Para pegawai berdasi di segitiga emas Jakarta men-download media alternatif tadi dan
mendistribusikannya secara diam-diam kepada sesama rekannya. Operator fotokopi
menggandakannya untuk diri sendiri, membagikan kepada rekannya sesama pesuruh kantor.
Mereka membawa pulang barang haram tersebut dan menyebarkannya kepada saudara dan
tetangga. Demikianlah media alternatif itu menyebar cepat bagaikan ilalang kering yang
terbakar di musim kemarau, membakar hati masyarakat di tingkat akar rumput untuk
melawan.
Dan kemudian mereka memutuskan untuk bergabung dengan para mahasiswa, membantu
mereka dengan makanan saat anak-anak berani itu berdemo, makanan yang cukup bagi
sebuah brigade! Ketika terjadi clash fisik antara para aktivis mahasiswa dan ornop melawan
kekuatan militer bersenjata seperti yang terjadi di Jembatan Semanggi 12 November 1998,
rakyat secara spontan membantu yang terluka dan mati, mengangkutnya memakai ojek ke
rumah sakit terdekat. Anak-anak kecil yang tidak takut ditembak para penembak jitu yang
menggunakan peluru quikshok mematikan, menolong orang tuanya membuat bom molotov
untuk dibagikan kepada para mahasiswa yang berkeringat, terkadang bersimbah darah.


ERA REFORMASI
Teknologi Informasi yang telah mengalami kemajuan begitu pesat, mempersempit dunia ini
menjadi sebuah pasar global yang dampaknya dirasakan oleh rakyat miskin di semua lini
kehidupan. Mereka yang kaya akan mendominasi yang miskin. Dengan informasi yang
mereka miliki, negara adikuasa mendikte negara-negara terbelakang.

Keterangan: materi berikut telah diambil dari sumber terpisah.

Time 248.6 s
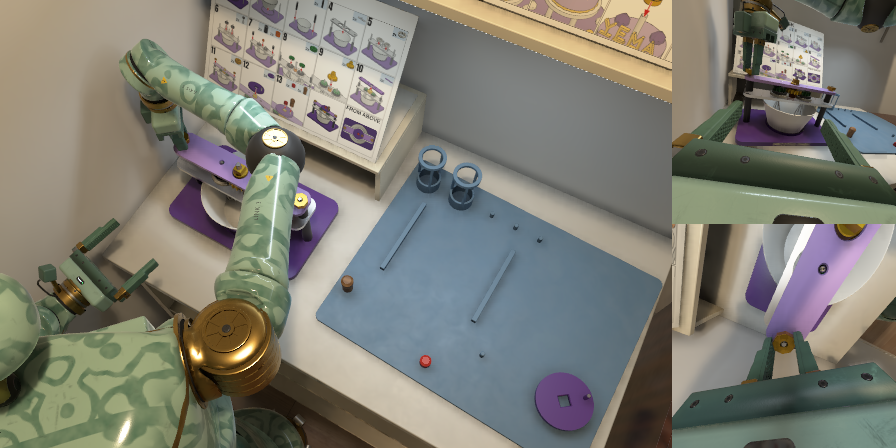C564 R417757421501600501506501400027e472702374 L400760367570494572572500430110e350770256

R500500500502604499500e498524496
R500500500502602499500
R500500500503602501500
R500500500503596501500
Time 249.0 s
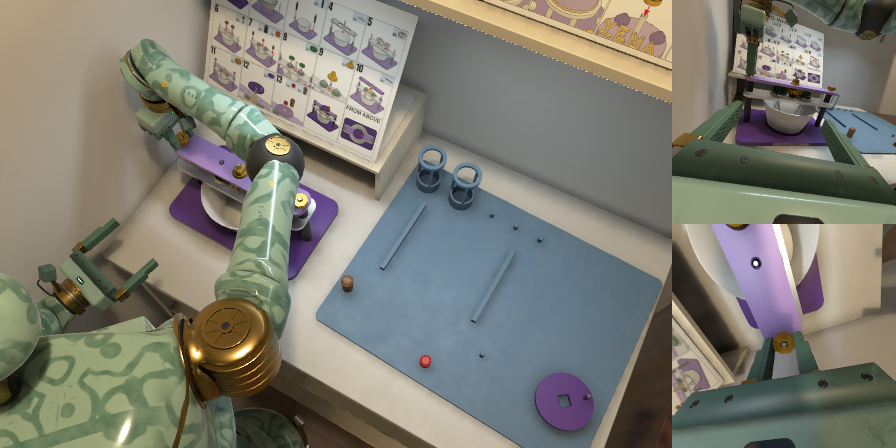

Ornop Indonesia yang berjuang untuk terwujudnya masyarakat madani merasakan
ketimpangan ini. Dengan merebut kemampuan di bidang teknologi informasi serta
mendorong masyarakat mengatur penggunaanya secara mandiri, cita-cita membangun
masyarakat madani yang demokratis akan lebih mudah dicapai.

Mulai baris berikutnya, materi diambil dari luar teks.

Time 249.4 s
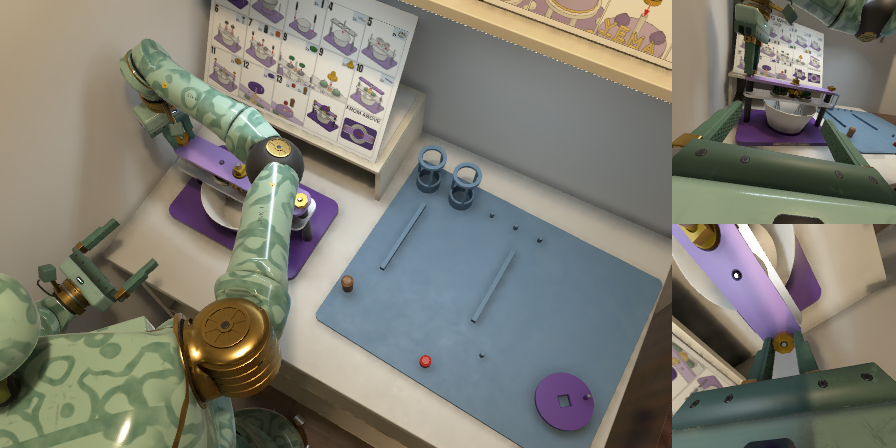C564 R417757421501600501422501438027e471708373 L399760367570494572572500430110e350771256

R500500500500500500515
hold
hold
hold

Saya ingin melihatnya dari sisi yang lain, yakni tidak dari sisi teknisnya tetapi lebih kepada
aplikasinya. Salah satu media penyebar informasi yang sangat berpengaruh bagi masyarakat
kecil dan mengguanakn teknologi informasi, tak pelak lagi adalah media radio dan televisi.

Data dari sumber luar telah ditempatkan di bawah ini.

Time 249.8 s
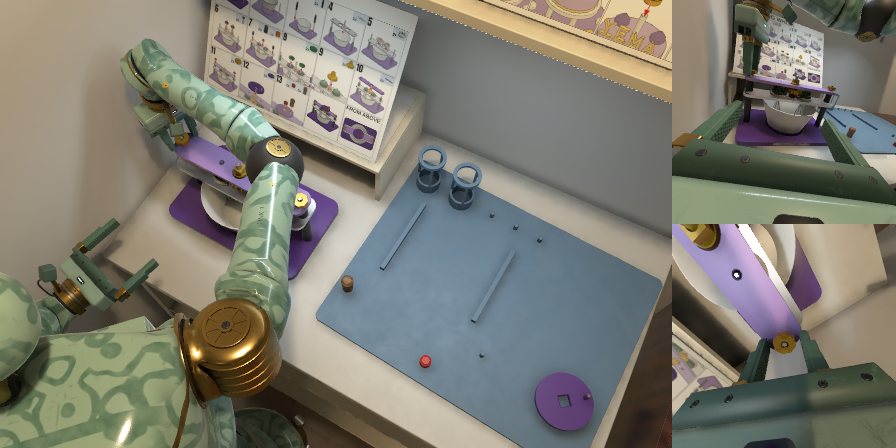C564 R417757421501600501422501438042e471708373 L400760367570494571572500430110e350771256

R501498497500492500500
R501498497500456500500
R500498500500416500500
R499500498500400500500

Di bidang siaran radio, kelompok masyarakat di akar rumput perlu diberi kesadaran bahwa
sumber daya alam berupa frekuensi radio, masih dikuasai pengaturannya oleh badan
pemerintah. Mereka membagi-bagi frekuensi hanya kepada mereka yang mampu membayar.
Sementara itu mereka yang paling mempunyai hak atas informasi, nota bene hak untuk
menentukan masa depan mereka sendiri, yakni rakyat kecil di kampung dan desa, tidak
mendapatkan hak atas frekuensi tersebut. Sudah saatnya rekan-rekan ornop memikirkan
media advokasi radio sebagai senjata penyadaran. Ajak masyarakat mendirikan radio-radio
komunitas berkekuatan rendah. Munculnya radio yang dikelola sendiri oleh komunitas yang
secara terus menerus berkembang dalam jumlah, akan menjadi semacam tekanan politis
bagi pemerintah untuk mengalokasikan frekuensi yang khusus digunakan oleh radio
paguyuban seperti ini, tanpa biaya yang mencekik leher.
Demikian pula kalau ornop bisa bersatu mengumpulkan modal, mengapa kita tidak
memikirkan untuk mendirikan stasiun televisi alternatif. Dengan demikian dominasi informasi
televisi swasta yang setiap hari mencekoki kita dengan cerita sinetron impian dan iklan
memabukkan akan tersaingi dengan program televisi yang nyata-nyata bermanfaat langsung
kepada masyarakat.
Dan teknologi informasi serta infra strukturnya akan sangat membantu masyarakat
mengelola sendiri sistem informasinya tersebut. Seperti kata pelukis Affandi dalam posternya
pada tahun 1945: Bung, Ayo Bung! Akhir kata, selamat bekerja!